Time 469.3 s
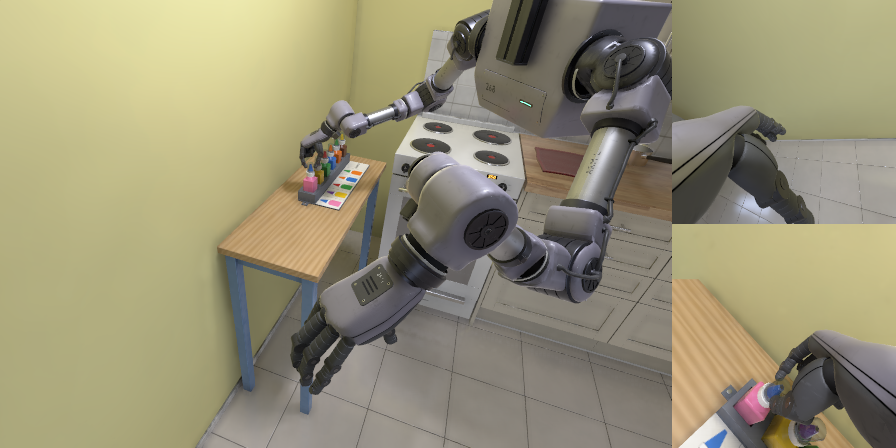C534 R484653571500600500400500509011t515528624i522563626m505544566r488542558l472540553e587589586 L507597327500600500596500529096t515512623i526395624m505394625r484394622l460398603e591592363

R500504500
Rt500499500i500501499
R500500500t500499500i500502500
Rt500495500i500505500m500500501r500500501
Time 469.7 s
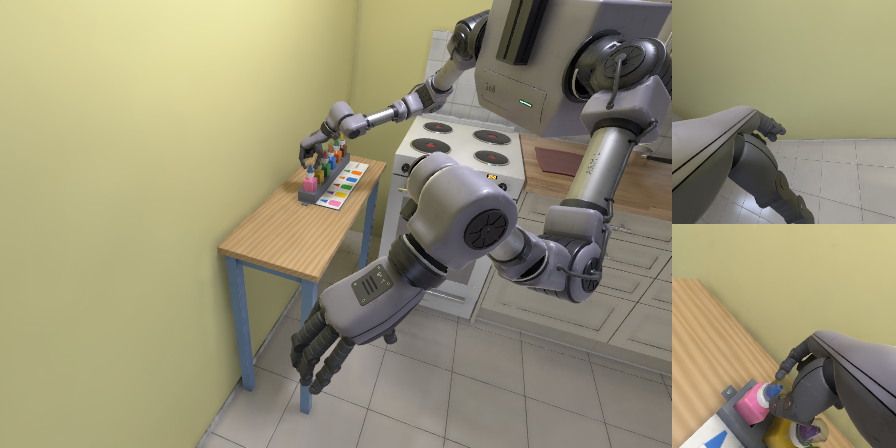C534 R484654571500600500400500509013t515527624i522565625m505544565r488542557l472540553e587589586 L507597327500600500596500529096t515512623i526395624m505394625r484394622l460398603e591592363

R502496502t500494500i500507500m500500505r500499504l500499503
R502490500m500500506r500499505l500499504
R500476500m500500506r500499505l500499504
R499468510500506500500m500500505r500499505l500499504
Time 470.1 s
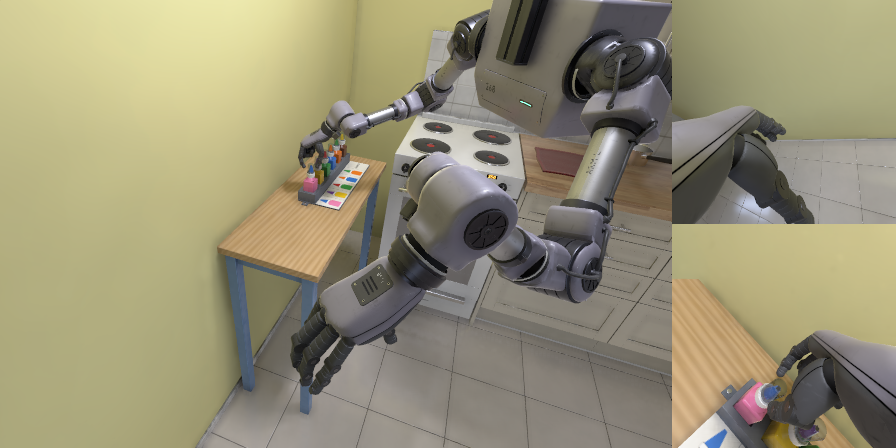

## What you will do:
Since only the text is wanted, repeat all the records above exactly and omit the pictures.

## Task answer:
Time 469.3 s
C534 R484653571500600500400500509011t515528624i522563626m505544566r488542558l472540553e587589586 L507597327500600500596500529096t515512623i526395624m505394625r484394622l460398603e591592363

R500504500
Rt500499500i500501499
R500500500t500499500i500502500
Rt500495500i500505500m500500501r500500501
Time 469.7 s
C534 R484654571500600500400500509013t515527624i522565625m505544565r488542557l472540553e587589586 L507597327500600500596500529096t515512623i526395624m505394625r484394622l460398603e591592363

R502496502t500494500i500507500m500500505r500499504l500499503
R502490500m500500506r500499505l500499504
R500476500m500500506r500499505l500499504
R499468510500506500500m500500505r500499505l500499504
Time 470.1 s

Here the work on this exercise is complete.